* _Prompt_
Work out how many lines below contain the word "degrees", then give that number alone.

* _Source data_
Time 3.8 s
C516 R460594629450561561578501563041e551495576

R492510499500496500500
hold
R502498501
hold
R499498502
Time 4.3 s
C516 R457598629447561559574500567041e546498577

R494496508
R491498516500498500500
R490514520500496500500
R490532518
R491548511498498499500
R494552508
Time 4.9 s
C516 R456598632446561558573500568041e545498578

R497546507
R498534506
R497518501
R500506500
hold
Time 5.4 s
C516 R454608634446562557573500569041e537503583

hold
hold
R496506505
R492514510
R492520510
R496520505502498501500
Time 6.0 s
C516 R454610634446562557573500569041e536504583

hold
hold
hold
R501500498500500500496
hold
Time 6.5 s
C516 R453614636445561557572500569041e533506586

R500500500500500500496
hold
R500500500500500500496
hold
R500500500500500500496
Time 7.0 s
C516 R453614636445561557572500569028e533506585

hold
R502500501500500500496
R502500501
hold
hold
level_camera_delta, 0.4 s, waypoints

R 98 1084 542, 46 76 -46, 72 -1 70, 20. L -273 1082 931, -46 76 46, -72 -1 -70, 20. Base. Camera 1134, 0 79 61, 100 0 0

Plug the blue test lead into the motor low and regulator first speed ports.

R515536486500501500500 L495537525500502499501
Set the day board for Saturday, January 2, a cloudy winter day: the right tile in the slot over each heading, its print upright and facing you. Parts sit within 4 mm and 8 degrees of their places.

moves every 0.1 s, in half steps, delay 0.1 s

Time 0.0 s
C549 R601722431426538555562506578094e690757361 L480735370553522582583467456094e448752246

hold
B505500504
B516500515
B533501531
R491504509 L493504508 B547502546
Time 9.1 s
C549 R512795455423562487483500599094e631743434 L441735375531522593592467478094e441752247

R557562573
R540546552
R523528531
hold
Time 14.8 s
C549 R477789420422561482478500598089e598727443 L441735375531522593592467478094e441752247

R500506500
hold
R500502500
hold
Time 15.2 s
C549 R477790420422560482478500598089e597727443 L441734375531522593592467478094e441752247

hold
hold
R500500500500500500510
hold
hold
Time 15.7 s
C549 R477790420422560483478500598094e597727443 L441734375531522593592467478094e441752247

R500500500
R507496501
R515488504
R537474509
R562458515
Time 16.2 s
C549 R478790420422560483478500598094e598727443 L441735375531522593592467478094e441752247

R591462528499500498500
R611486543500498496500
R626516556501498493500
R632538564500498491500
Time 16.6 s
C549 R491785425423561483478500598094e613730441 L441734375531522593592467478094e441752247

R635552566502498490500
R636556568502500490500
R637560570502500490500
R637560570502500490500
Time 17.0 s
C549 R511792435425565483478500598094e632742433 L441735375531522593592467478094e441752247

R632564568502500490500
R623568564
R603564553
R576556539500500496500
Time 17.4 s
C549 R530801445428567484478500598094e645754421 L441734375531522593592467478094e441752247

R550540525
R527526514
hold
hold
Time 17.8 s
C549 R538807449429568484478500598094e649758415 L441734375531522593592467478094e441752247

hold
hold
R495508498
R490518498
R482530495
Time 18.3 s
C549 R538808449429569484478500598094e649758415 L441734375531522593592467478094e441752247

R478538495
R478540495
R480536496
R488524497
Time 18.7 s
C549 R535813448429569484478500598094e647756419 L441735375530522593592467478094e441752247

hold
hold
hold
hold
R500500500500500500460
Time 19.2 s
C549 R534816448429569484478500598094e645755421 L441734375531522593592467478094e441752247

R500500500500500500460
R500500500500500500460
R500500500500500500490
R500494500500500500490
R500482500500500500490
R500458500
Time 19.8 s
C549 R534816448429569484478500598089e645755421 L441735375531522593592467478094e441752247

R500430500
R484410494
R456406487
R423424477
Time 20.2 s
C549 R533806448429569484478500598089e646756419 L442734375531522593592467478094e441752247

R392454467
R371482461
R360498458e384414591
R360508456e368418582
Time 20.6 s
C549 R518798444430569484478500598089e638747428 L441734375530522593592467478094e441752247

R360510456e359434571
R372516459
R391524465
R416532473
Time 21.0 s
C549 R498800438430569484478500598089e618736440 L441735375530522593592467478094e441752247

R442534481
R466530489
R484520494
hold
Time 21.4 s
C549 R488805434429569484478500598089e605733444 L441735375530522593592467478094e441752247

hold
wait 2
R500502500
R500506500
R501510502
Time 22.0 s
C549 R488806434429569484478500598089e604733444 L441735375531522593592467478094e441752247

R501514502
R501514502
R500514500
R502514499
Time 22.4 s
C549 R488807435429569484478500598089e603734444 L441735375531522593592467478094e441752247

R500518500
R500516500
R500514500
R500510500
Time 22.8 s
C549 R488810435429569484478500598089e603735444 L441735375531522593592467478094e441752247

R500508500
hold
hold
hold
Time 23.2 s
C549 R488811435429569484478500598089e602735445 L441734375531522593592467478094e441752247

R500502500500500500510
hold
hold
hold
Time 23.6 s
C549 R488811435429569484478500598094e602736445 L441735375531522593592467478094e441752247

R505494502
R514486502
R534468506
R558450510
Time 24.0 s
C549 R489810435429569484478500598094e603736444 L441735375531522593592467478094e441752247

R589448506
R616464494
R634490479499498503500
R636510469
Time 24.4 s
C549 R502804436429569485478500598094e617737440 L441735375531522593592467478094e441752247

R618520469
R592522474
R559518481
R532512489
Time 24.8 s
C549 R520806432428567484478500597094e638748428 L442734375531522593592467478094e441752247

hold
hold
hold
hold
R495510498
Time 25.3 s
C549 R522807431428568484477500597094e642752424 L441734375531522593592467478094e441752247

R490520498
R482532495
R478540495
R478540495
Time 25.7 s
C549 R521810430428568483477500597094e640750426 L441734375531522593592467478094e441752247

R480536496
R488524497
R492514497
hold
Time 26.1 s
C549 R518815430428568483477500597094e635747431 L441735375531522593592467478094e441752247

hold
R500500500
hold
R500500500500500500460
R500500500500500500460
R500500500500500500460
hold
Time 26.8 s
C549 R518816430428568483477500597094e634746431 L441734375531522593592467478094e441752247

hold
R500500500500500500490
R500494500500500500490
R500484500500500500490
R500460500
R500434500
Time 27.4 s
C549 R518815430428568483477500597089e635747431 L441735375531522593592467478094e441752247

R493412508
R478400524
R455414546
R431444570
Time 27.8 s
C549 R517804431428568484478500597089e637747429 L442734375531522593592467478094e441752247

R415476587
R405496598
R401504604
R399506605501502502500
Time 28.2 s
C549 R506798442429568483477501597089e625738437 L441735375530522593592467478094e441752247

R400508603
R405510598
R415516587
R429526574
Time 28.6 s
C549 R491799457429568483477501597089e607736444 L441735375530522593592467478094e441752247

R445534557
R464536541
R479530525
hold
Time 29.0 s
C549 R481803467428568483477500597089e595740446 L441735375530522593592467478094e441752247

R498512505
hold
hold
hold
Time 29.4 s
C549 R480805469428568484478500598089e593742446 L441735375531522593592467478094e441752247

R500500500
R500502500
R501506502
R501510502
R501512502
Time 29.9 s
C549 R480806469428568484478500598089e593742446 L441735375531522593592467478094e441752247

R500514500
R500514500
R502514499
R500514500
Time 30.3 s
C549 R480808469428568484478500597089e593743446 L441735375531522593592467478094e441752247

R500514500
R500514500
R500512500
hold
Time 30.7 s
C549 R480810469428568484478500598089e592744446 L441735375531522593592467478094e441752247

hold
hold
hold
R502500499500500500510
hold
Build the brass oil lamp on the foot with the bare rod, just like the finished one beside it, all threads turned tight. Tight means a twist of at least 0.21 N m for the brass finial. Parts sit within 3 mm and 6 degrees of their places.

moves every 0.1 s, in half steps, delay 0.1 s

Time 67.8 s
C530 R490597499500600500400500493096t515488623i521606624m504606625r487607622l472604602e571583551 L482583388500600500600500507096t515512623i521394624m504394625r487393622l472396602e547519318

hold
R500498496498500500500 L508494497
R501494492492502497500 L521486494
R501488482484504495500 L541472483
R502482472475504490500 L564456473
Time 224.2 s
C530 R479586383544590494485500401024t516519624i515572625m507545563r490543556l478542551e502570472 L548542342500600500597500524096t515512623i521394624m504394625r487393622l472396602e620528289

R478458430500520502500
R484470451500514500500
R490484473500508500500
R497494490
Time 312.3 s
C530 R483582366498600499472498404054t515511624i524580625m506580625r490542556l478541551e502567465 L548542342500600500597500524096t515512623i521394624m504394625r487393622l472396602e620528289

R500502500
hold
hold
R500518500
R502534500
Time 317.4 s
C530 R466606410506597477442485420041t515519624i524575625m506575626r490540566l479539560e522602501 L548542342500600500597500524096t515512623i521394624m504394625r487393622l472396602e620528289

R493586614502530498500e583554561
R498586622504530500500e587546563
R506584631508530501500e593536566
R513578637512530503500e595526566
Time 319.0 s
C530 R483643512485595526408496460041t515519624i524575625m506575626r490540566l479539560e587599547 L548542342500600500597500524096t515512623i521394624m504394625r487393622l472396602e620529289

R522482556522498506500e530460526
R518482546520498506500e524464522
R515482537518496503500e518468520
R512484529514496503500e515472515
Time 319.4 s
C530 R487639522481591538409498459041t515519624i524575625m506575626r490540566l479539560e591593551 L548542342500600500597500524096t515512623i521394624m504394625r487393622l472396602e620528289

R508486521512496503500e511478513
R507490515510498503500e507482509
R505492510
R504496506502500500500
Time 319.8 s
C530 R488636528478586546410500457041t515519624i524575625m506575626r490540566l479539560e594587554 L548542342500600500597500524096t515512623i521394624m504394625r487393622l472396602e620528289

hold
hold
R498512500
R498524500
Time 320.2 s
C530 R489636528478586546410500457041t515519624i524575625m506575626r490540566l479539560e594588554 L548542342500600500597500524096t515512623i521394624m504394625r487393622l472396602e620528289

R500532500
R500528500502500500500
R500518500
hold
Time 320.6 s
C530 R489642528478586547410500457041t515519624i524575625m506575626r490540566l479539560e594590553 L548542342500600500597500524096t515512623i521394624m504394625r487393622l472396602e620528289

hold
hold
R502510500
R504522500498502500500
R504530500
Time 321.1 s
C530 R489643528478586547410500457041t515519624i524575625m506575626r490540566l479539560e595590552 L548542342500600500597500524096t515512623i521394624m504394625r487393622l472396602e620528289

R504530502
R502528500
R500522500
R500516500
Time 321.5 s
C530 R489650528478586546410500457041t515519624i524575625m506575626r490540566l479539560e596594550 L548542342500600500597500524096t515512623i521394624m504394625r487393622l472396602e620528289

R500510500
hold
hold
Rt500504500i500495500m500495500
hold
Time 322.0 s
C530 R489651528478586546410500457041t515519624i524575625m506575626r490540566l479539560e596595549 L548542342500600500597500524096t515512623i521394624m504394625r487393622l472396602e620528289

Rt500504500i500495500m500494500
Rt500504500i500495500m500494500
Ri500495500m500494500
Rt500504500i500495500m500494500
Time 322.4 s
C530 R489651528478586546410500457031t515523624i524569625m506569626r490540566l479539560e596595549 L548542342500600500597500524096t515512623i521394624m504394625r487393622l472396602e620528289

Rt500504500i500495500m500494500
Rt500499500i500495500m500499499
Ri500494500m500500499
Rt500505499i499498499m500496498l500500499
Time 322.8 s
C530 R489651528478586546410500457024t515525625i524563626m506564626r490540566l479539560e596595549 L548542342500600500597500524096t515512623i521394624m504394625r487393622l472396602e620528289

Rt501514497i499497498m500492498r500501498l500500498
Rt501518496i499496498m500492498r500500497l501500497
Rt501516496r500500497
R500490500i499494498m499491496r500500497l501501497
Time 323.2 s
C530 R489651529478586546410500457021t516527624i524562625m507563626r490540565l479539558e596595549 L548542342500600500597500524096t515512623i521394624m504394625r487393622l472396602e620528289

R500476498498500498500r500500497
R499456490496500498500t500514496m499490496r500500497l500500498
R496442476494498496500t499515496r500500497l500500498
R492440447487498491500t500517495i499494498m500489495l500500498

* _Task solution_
2